In conclusion, I believe that the above issues and concerns would deserve adequate attention on behalf of “Decision Makers”, together with “ad hoc” research efforts on behalf of the Scientific Community.
Giovanni DI GUARDO, DVM, Dipl. ECVP,
Scientific Editor,
“Research in Veterinary Science”,
Professor of “General Pathology and
Veterinary Pathophysiology”,
University of Teramo,
Faculty of Veterinary Medicine,
Località Piano d’Accio,
64100 – Teramo, Italy
(E-mail address: [email protected])
I am a little bit puzzled about the decision of the WHO. Chikungunya, a closely related virus caused some 540 000 cases in the Dominican Republic within 15 months and has spread to vast areas in America as well – and it is spreading still.
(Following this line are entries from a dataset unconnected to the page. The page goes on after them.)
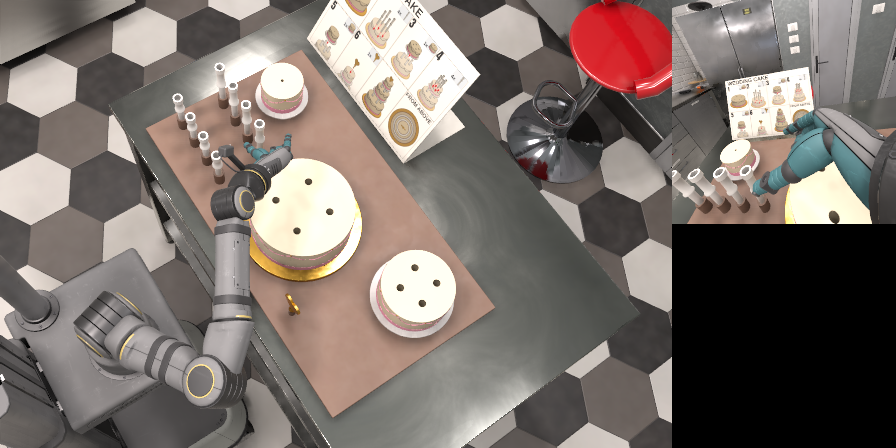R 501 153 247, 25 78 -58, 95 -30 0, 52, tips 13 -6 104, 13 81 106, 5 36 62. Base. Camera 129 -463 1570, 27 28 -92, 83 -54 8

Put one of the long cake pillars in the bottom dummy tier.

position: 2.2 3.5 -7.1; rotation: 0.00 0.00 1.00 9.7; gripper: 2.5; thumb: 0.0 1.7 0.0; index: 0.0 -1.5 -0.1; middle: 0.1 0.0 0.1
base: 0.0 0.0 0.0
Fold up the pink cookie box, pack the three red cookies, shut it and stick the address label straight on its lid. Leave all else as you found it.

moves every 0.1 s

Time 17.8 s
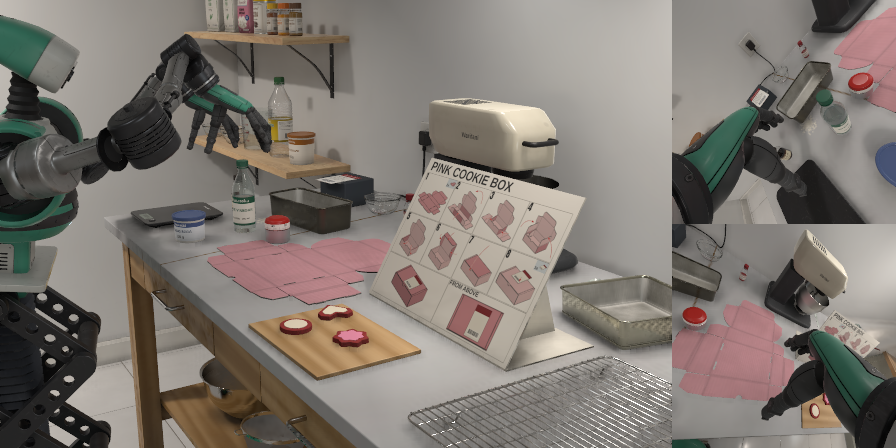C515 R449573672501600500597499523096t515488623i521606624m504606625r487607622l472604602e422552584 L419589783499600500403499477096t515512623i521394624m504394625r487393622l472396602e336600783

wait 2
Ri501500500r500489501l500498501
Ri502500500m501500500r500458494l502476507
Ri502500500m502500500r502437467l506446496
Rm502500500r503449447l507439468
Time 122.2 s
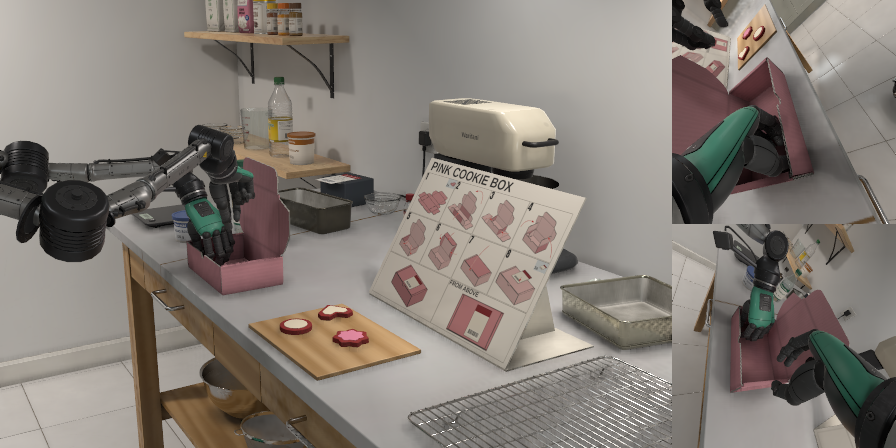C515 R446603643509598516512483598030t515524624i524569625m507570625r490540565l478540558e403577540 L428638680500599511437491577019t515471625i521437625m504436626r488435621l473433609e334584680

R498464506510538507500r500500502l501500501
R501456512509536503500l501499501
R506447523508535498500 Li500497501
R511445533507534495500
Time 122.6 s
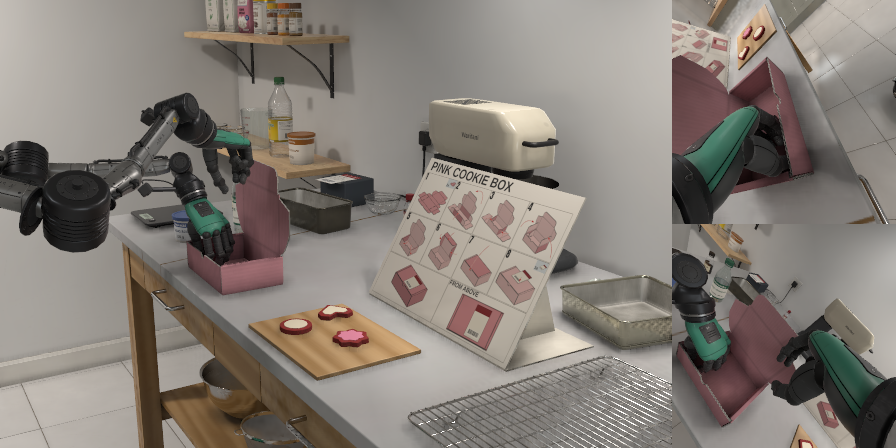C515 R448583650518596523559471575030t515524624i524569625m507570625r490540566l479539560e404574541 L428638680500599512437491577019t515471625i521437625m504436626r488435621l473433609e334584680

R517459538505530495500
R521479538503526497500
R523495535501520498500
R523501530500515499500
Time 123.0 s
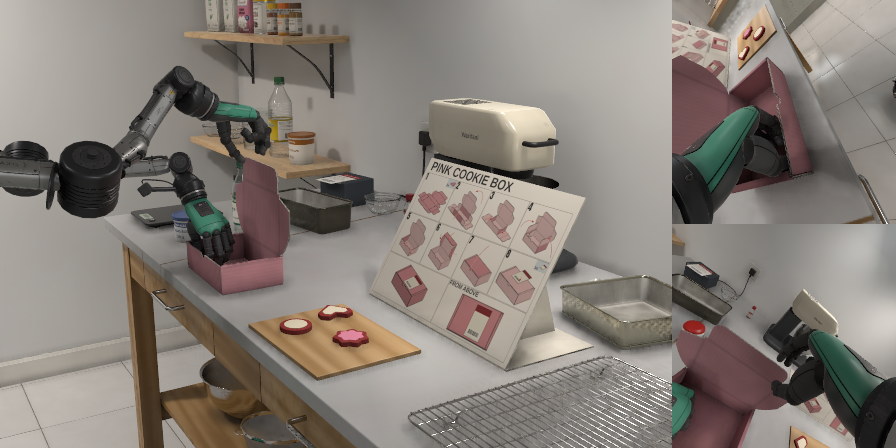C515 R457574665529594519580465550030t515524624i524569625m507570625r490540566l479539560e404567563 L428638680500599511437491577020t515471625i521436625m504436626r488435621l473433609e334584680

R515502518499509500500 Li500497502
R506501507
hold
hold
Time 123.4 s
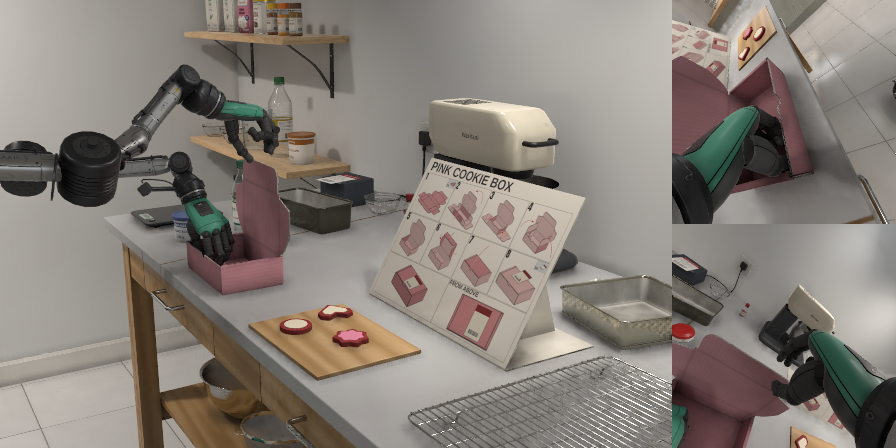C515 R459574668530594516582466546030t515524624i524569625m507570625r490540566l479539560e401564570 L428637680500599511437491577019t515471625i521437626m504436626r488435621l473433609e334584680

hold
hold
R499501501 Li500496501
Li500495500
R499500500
An estimated number of some 360 mio. of Dengue cases (published in Nature) and thousands of deaths occur each year with some 1.6 mio. cases in 2015 in Brazil alone – and WHO never declared a PHEIC because of Dengue. Now Zika virus, an agent known since more than 60 years that usually doesn´t kill people pops up in Latin America – by the way transmitted by the same mosquito – and results in an PHEIC ?? I don´t want to play Zika down and diseases like microcephaly and GBS must be taken very seriously – but is this a balanced decision? Who are the drivers involved in the decision making process which resulted in ignoring Ebola in West Africa for far too long (a catastrophy WHO must be taken responsible for) and now pushing Zika like almost in panic?